The ceiling (or the vector?) of integration evolution varies as well - in large part due to the fact that the political and institutional experience of the two groupings remain different. The national consolidation of the European countries had been achieved by the mid-XXth century. In Asia this process just set in then. Their political-affective experience differs too. Following the two World Wars, the Western Europe became ‘blasé’ about their sovereignty, having realized its limits and its economic inadequacy. Asia still stands at the stage of cherishing sovereignty. Their social-institutional traditions do not coincide either. In Europe – the maturity of political culture, political co-operation of societal groups, formalized channels of detecting and articulating mass interests. In Asia – the prevalence of vertical links and lack of interests differentiation[13].
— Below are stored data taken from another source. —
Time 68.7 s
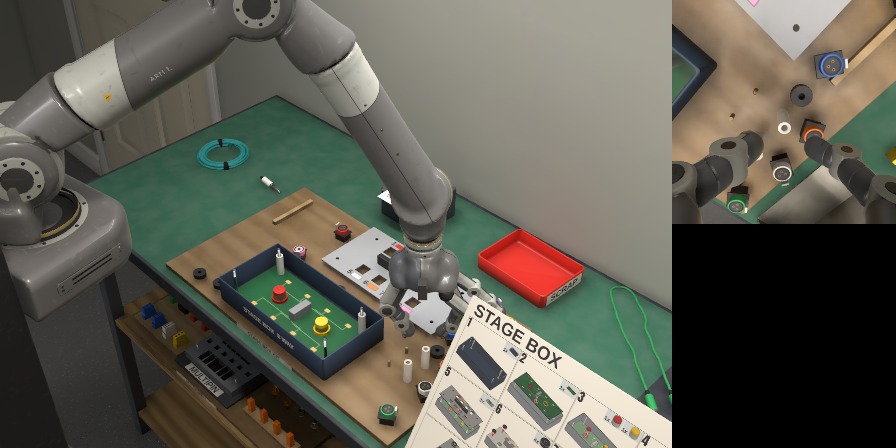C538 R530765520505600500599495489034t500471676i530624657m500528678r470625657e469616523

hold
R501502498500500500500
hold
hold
Against this background the East Asian countries’ commitment to integration is highly indicative, although the meaning of integration slightly differs in the Asian conditions. In their specific conditions economic integration is a tool of reinforcing political independence, accelerating economic and cultural development, survival in the circumstances of global competition through building collective defence mechanisms, including on the basis of joint protectionism. True, these goals are typical of all regional versions of integration, including the West European one.

2

The notion of integration is in a way linked to the idea of homogeneity, even though the nature of this link in the EU and East Asia has yet to be clarified. One can assume that political homogeneity is a key prerequisite of a successful integration. A different hypothesis can be advanced however: the emergence of political homogeneity is not the starting point of integration, but, rather, one of its possible (not necessarily principal) consequences.
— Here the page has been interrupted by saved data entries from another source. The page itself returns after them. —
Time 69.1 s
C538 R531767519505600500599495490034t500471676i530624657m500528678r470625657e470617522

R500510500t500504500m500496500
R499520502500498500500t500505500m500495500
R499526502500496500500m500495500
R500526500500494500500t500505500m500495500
Many scholars note that integration of politically similar nations goes on faster and acquires a more steady character as opposed to the countries with differing political regimes. This assumption works equally well with respect to Western Europe and East Asia. All, at any rate original, participants of the European integration belong to the global democratic core. The homogeneity is definitely there.
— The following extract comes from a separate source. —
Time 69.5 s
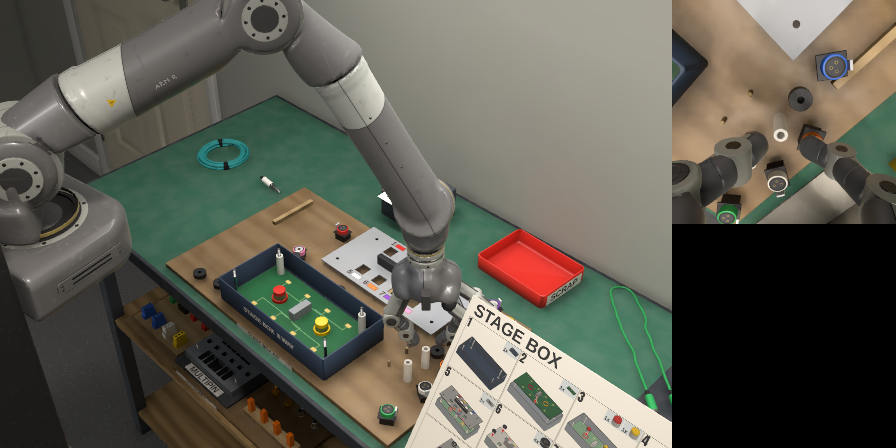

But it can also be found in East Asia. Political systems of the region’s integrating countries do not appear less homogenious than the EU member states, though at all events undoubtedly less democratic. At the time ASEAN was created the majority of the regional states were defined by a mild authoritarianism (in the terminology of a Russian academician N.A. Simonia – “authoritarian parliamentarianism”). By the late 1980s it began to convert into an “illiberal democracy”[14]. Almost all original ASEAN member states continue developing along the lines of this hybrid regime. Some researches qualify South Korea and Taiwan as illiberal democracies as well. One can’t rule out that the People’s Republic of China and Vietnam may also drift towards a variety of this regime.